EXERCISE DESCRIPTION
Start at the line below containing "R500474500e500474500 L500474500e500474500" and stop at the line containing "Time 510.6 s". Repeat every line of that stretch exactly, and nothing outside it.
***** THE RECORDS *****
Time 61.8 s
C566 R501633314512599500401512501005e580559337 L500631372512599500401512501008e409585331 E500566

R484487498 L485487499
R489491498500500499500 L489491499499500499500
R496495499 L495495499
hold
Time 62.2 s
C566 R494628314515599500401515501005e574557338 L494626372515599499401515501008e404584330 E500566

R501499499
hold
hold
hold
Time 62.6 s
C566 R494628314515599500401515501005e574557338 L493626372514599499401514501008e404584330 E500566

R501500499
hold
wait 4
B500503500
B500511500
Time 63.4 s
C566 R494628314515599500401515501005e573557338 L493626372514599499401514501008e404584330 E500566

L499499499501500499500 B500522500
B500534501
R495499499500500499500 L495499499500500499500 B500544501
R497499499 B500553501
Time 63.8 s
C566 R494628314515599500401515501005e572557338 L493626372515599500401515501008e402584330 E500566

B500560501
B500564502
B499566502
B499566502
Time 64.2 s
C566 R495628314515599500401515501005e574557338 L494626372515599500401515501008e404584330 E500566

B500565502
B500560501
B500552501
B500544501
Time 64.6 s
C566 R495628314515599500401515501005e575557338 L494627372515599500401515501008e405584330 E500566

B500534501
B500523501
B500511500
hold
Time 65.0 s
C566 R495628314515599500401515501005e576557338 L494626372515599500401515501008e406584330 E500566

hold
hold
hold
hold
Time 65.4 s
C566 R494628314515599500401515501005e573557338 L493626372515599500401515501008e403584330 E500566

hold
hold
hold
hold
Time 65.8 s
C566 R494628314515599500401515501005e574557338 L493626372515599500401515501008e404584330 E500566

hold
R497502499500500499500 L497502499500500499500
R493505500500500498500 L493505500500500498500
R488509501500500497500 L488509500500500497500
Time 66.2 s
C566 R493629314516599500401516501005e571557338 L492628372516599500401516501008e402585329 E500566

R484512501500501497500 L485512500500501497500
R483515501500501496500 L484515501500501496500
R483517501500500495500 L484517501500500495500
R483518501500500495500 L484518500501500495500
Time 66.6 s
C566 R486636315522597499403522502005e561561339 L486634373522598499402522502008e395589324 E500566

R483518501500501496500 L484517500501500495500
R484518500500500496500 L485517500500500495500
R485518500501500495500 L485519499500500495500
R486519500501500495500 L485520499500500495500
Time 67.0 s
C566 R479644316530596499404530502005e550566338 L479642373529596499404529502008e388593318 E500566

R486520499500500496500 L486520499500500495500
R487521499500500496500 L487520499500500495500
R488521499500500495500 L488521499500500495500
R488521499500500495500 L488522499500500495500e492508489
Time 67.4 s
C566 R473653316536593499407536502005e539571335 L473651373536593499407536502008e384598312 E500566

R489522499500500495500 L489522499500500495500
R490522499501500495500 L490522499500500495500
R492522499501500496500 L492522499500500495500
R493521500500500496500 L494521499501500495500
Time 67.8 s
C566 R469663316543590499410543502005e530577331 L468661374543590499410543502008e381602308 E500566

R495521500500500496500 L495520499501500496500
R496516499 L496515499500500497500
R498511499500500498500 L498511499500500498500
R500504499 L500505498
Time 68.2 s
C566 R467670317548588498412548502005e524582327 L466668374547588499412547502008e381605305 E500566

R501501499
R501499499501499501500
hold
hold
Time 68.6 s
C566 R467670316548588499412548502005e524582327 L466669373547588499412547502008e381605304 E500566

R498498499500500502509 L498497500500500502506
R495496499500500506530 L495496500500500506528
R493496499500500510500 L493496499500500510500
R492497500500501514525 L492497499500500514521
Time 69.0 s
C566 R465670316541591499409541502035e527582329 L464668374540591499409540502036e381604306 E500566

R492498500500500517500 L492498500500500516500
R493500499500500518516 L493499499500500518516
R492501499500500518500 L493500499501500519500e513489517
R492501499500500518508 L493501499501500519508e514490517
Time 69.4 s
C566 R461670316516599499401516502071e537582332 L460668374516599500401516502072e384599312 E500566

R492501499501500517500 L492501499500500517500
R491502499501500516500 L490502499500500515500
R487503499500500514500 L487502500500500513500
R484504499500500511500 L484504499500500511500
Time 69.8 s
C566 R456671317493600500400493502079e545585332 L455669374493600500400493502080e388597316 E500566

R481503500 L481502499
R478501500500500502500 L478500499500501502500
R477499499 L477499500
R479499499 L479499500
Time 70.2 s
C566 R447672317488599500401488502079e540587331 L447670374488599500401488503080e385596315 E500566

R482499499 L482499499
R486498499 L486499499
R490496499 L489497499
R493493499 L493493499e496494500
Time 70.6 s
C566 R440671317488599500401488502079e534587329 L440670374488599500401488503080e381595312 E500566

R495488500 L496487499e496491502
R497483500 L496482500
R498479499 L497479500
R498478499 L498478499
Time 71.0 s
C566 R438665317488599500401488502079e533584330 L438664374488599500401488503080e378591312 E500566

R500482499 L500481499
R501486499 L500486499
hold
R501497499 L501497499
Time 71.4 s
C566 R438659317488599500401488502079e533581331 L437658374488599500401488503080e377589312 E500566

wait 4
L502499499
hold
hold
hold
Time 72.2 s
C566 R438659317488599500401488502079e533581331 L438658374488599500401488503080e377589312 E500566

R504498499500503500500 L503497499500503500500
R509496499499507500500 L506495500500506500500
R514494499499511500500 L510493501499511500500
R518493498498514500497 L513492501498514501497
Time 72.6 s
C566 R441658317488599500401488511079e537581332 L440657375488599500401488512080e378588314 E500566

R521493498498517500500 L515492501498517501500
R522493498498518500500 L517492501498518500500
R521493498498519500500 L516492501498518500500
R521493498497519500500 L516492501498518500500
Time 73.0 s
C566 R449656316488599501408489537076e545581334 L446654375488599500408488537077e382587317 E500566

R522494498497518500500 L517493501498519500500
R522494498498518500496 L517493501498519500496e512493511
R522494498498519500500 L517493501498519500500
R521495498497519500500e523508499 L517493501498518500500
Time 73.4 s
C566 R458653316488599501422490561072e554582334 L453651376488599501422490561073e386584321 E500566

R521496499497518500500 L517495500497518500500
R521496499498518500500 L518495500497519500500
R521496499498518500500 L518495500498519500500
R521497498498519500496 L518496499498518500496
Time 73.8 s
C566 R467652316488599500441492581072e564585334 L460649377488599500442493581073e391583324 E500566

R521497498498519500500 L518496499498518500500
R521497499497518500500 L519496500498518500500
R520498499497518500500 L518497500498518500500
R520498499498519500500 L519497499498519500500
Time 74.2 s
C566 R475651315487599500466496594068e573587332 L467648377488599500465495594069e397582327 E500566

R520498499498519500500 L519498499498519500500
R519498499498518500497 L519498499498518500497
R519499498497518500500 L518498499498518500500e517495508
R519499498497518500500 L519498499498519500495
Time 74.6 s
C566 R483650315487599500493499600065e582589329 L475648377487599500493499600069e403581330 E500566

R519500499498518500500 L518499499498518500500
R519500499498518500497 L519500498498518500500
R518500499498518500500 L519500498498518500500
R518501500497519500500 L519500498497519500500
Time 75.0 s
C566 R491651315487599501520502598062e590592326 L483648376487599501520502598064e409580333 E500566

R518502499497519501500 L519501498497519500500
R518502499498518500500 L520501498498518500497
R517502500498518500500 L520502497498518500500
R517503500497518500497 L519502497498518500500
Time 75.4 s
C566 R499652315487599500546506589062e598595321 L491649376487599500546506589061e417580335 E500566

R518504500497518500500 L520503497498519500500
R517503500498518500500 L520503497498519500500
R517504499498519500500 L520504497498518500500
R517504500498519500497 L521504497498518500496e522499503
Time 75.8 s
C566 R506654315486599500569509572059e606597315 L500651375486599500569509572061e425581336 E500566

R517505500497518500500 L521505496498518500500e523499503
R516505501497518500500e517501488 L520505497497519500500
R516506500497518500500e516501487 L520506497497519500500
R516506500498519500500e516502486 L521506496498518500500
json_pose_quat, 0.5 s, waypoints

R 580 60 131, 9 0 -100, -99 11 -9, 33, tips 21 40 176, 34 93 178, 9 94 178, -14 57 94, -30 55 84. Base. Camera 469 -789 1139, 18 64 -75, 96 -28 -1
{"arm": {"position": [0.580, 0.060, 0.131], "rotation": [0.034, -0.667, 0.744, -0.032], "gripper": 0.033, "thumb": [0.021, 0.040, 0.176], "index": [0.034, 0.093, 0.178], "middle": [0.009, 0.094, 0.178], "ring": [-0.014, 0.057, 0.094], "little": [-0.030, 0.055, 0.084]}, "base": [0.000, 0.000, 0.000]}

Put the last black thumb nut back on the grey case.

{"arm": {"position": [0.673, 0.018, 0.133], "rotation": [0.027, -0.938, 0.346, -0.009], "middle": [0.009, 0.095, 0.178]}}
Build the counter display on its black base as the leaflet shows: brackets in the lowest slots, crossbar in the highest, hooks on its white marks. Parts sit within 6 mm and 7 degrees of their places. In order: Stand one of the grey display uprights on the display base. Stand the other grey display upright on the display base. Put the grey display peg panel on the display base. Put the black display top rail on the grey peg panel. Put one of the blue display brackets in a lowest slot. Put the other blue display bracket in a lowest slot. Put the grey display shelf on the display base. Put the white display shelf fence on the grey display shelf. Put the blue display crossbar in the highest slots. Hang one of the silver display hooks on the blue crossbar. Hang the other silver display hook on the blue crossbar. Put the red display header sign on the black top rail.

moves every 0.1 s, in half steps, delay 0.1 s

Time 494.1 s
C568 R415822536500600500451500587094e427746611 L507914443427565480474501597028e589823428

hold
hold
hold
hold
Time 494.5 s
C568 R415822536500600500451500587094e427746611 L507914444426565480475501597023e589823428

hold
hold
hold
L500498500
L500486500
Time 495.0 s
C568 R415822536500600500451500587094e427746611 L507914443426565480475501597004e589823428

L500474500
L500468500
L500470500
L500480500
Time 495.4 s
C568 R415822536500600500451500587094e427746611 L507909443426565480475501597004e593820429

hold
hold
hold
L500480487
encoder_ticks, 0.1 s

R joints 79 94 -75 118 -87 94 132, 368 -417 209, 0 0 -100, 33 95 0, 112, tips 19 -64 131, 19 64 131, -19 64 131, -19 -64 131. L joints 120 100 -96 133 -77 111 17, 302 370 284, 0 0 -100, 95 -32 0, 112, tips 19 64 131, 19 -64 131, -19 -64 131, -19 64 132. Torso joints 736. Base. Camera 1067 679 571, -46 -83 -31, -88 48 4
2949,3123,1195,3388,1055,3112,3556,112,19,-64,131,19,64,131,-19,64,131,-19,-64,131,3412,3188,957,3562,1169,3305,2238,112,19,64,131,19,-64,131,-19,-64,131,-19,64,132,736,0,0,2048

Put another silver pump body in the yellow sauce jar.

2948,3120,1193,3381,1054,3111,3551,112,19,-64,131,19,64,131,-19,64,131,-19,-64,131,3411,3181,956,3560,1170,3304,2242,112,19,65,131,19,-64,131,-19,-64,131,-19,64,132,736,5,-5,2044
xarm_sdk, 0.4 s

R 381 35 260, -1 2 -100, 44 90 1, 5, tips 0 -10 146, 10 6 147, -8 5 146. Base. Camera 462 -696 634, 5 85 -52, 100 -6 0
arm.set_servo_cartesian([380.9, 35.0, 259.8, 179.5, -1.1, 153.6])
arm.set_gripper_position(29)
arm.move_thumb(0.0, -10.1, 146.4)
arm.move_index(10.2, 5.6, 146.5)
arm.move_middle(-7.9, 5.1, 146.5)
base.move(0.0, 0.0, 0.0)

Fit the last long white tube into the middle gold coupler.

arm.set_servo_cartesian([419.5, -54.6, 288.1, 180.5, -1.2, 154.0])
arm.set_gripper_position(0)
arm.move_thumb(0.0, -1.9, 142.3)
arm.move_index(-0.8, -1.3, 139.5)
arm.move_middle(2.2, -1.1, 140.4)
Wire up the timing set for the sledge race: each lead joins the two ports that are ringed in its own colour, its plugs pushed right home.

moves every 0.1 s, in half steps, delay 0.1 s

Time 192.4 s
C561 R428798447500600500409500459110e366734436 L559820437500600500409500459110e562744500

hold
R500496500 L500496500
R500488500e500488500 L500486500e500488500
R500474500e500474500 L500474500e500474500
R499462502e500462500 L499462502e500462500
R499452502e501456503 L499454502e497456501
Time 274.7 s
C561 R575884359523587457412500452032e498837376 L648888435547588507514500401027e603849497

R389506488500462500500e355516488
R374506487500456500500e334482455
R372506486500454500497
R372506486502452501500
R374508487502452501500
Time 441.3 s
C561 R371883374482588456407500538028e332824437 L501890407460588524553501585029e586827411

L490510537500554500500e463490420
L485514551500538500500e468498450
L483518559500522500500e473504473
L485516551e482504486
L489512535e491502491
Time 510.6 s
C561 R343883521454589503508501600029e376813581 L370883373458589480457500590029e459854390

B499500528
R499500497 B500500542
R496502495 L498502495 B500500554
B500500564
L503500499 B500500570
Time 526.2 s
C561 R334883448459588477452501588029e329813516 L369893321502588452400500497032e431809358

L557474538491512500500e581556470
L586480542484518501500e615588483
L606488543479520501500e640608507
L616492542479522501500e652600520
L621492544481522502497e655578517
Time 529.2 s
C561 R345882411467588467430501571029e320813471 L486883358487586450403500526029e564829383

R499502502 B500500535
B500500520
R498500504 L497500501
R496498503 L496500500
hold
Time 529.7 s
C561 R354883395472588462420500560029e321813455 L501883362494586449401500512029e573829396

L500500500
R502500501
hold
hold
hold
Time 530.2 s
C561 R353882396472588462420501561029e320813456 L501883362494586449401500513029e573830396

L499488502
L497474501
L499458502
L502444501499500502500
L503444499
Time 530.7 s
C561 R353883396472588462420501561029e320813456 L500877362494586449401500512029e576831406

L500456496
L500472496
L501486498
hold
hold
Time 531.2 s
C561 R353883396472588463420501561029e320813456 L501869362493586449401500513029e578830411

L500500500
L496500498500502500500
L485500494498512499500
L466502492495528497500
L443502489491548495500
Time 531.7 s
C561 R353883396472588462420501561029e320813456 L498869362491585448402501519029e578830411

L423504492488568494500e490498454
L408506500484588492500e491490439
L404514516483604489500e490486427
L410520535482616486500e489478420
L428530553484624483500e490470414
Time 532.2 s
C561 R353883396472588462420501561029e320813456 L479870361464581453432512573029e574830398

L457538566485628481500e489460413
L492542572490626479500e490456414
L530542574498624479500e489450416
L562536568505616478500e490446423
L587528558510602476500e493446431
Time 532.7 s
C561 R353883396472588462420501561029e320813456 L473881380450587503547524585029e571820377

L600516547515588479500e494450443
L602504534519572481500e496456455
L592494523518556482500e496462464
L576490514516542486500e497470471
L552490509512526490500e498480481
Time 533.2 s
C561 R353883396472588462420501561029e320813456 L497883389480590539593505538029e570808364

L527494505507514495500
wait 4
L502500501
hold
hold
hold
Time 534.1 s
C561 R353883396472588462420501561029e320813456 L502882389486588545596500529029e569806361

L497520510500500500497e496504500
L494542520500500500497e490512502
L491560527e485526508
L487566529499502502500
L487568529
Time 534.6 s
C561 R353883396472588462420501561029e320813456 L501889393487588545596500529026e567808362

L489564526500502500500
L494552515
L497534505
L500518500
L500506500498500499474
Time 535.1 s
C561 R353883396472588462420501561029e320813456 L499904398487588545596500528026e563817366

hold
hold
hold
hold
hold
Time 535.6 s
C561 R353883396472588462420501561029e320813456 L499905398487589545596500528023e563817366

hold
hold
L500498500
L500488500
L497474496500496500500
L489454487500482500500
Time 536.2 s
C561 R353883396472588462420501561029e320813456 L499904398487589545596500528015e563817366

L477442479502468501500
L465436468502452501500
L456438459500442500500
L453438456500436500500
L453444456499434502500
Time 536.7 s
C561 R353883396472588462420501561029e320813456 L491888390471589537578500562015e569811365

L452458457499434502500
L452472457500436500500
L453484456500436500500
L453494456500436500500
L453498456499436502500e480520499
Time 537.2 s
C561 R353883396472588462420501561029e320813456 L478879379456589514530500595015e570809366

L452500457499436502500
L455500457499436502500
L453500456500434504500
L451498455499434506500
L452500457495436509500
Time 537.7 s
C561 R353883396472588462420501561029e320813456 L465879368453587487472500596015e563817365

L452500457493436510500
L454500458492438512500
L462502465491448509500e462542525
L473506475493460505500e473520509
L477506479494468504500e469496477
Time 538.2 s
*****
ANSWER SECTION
R500474500e500474500 L500474500e500474500
R499462502e500462500 L499462502e500462500
R499452502e501456503 L499454502e497456501
Time 274.7 s
C561 R575884359523587457412500452032e498837376 L648888435547588507514500401027e603849497

R389506488500462500500e355516488
R374506487500456500500e334482455
R372506486500454500497
R372506486502452501500
R374508487502452501500
Time 441.3 s
C561 R371883374482588456407500538028e332824437 L501890407460588524553501585029e586827411

L490510537500554500500e463490420
L485514551500538500500e468498450
L483518559500522500500e473504473
L485516551e482504486
L489512535e491502491
Time 510.6 s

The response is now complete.